Incidentally: Given the two half–cell reactions, you get the complete balanced equation by adding 2. plus 2 x 1. reversed.

The greater stability of the manganate(VI) ion in alkali can also be explained by considering the electrode potential for 2. in an alkaline media.

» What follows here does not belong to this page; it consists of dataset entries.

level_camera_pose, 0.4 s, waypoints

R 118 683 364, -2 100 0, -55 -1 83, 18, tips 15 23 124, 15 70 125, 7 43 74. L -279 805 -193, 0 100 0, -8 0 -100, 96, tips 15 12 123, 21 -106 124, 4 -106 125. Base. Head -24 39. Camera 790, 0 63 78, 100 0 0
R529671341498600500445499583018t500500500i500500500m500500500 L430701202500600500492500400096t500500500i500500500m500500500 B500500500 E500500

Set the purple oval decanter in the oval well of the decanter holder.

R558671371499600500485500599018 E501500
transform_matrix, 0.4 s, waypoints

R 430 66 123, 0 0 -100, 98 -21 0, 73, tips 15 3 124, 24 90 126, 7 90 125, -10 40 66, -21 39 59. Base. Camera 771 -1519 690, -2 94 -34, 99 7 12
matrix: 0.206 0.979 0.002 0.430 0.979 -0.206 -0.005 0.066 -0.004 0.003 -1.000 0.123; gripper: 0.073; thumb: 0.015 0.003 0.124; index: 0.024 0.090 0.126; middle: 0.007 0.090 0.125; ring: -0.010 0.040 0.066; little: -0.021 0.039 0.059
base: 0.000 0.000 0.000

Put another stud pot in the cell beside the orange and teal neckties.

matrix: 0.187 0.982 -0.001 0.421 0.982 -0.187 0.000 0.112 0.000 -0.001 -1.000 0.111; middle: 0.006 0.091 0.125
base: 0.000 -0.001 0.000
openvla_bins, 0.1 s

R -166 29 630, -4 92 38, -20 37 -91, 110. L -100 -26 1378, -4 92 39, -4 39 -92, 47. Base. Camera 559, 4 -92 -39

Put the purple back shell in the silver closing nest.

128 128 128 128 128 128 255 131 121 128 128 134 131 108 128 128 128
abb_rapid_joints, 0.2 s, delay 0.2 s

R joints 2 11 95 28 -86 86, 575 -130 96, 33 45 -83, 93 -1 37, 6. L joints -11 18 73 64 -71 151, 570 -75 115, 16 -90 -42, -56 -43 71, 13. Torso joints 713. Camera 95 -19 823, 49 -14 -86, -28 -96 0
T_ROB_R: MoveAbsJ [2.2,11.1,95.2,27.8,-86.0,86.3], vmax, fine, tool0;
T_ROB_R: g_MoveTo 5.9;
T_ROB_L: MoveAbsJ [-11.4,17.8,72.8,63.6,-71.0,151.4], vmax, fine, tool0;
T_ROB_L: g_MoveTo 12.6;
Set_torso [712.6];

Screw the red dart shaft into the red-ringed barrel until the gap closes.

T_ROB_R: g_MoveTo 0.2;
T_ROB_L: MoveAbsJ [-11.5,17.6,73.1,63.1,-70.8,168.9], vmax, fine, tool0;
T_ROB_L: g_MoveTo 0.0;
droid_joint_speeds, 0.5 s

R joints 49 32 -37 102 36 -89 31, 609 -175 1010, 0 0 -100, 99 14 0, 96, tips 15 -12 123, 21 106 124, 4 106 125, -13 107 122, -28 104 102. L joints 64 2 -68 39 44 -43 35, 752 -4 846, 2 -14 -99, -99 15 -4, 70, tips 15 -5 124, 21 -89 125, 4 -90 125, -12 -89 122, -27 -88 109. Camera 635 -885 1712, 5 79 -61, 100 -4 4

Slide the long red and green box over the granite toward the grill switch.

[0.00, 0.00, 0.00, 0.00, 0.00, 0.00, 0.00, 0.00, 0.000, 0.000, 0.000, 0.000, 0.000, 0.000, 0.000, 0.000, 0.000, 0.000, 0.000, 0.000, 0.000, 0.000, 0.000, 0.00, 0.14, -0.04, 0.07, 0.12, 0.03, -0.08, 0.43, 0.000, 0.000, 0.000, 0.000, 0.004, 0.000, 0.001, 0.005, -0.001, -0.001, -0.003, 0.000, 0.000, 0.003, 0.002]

1. $\displaystyle \ce{MnO4^2- (aq) + 2H2O(l) + 2e- -> MnO2(s) + 4OH- (aq)}\quad \quad (E^0 = +0.59~\mathrm{V}, \text{in alkaline solution})$

so, re–calculating gives

$$E^0_\text{reaction} = E^0_\text{reduction} - E^0_\text{oxidation} = (+0.59~\mathrm{V}) - (+0.56~\mathrm{V}) = +0.03~\mathrm{V} > 0~\mathrm{V}$$

Therefore just feasible! but on the basis of an equilibrium argument, here, the far lower $E^0_\text{reaction}$, suggests the $\ce{MnO4^2-}$ ion is far more likely to exist, i.e. more stable, in a very high pH solution and in practice it is stable for a few hours in alkali.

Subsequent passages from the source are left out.